Cpt. Bucky Saia hat geschrieben:Nieder mit dem Sozialsystem und Brot für die Welt und nieder mit dem UN Flüchtlingswerk und nieder mit all dem was uns vom Tier unterscheidet.
Was uns vom Tier unterscheidet? Meinst du die Tiere, die wir in unseren Fleischfabriken täglich abschlachten? Oder meinst du die menschlichen Tiere, die wir z.B. in Flüchtlingslagern und Ghettos oder inzwischen gar auf ganzen Kontinenten eingesperrt halten?
Es gibt nicht "das Tier" oder "den Zombie" "an sich", das objektiv Eigenschaften wie Brutalität oder emotionale Leere hätte.

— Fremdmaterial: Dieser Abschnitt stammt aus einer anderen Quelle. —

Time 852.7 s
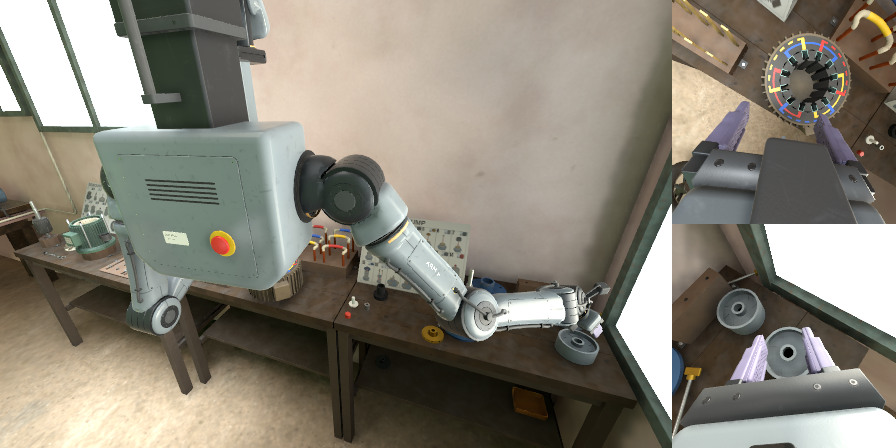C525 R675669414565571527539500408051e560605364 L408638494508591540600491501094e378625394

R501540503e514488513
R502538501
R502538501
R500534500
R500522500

Die Zuschreibung dieser Eigenschaften ist vielmehr selbst einfach nur der Mechanismus unserer Abgrenzung von ihm und er selbst eher das
Produkt als das vorausgehende Objekt dieser Abgrenzung.
Wir sind diejenigen, die Monster konstruieren, um sie von uns abzugrenzen, weil wir mit unserer eigenen alltäglichen Monstrosität nicht klar kommen. "Der Mensch", der abstrakte Mensch des Humanismus, der Mensch, "den wir alle in uns tragen", ist sogar letztlich
nichts anderes als der Prozess der Konstruktion und Ausschließung des Unmenschlichen. Und auch Dinge wie Sozialsysteme oder Wohltätigkeit haben mit
Humanismus nur insofern etwas zu tun, als auch sie letztlich dazu dienen,
unsere Menschlichkeit zu betonen -
in Abgrenzung zu denen, die unsere Hilfe empfangen. Dass die Sozialsysteme auch Mechanismen der gesellschaftlichen Ausgrenzung sind, sollte inzwischen wohl erkennbar sein. Und von Charity fange ich diesbezüglich besser gar nicht erst an.
Hitler hat ja mal sinngemäß gesagt, die erste Pflicht des Ariers sei es, den Juden auch in sich selbst auszurotten. Stechen die Ähnlichkeiten nicht heraus? Ersetze Arier mit Mensch und Jude mit Zombie und du hast genau den Diskurs des Humanismus, um den es hier geht.
Die großen Verbrechen des 20. Jahrhunderts waren nicht Verbrechen gegen "die Menschlichkeit", sondern Verbrechen im Namen "des Menschen (in uns)" (und das ist der Name eines
Ideals) gegen all jene, die man selbst vorher als Nicht-Menschen von sich abgesondert hatte.
Wir sind inzwischen alle irreparabel beschädigt, und unsere Fixierung auf das unübernehmbare (und übrigens inkonsistente) humanistische Ideal des Menschen ist eine der Ursachen dafür. Die Projektion unseres eigenen Versagens, menschlich zu sein, also dem Ideal zu entsprechen, auf eine fremde Gestalt (selbst "in uns"), die abgetötet und vernichtet werden müsste, ist ein Symptom dieser Beschädigung. Solange wir nicht lernen, diesen Double Bind zu verstehen und abzustellen, werden sich die Verbrechen des 20. Jahrhunderts bis in alle Ewigkeit wiederholen.
Allerdings eröffnet sich im Moment auch eine historische Chance. Wenn es uns gelingt, uns selbst und gegenseitig mitsamt unseren Beschädigungen, also mit unserer Nicht-Menschlichkeit anzunehmen, könnte das die Grundlage einer neuen Art von Gemeinschaft sein.
(Man gibt seine Quellen an: Dieser letzte Gedanke stammt eigentlich mehr oder weniger aus Giorgio Agambens Buch
Die Kommende Gemeinschaft.)
Will ich "nur" polarisieren? Ja sicher ist das hier eine Provokation. Aber (so hoffe ich jedenfalls) keine
dumme Provokation.
(Auch die "Diskordischen Dunkelelfen" waren eine Provokation und sogar Polarisation. Das hier radikalisiert im Grunde den selben Trend.)
Naja, ich bin ja jetzt erst mal für zweieinhalb Wochen oder so in Urlaub, also lasse ich euch jetzt erstmal diskutieren.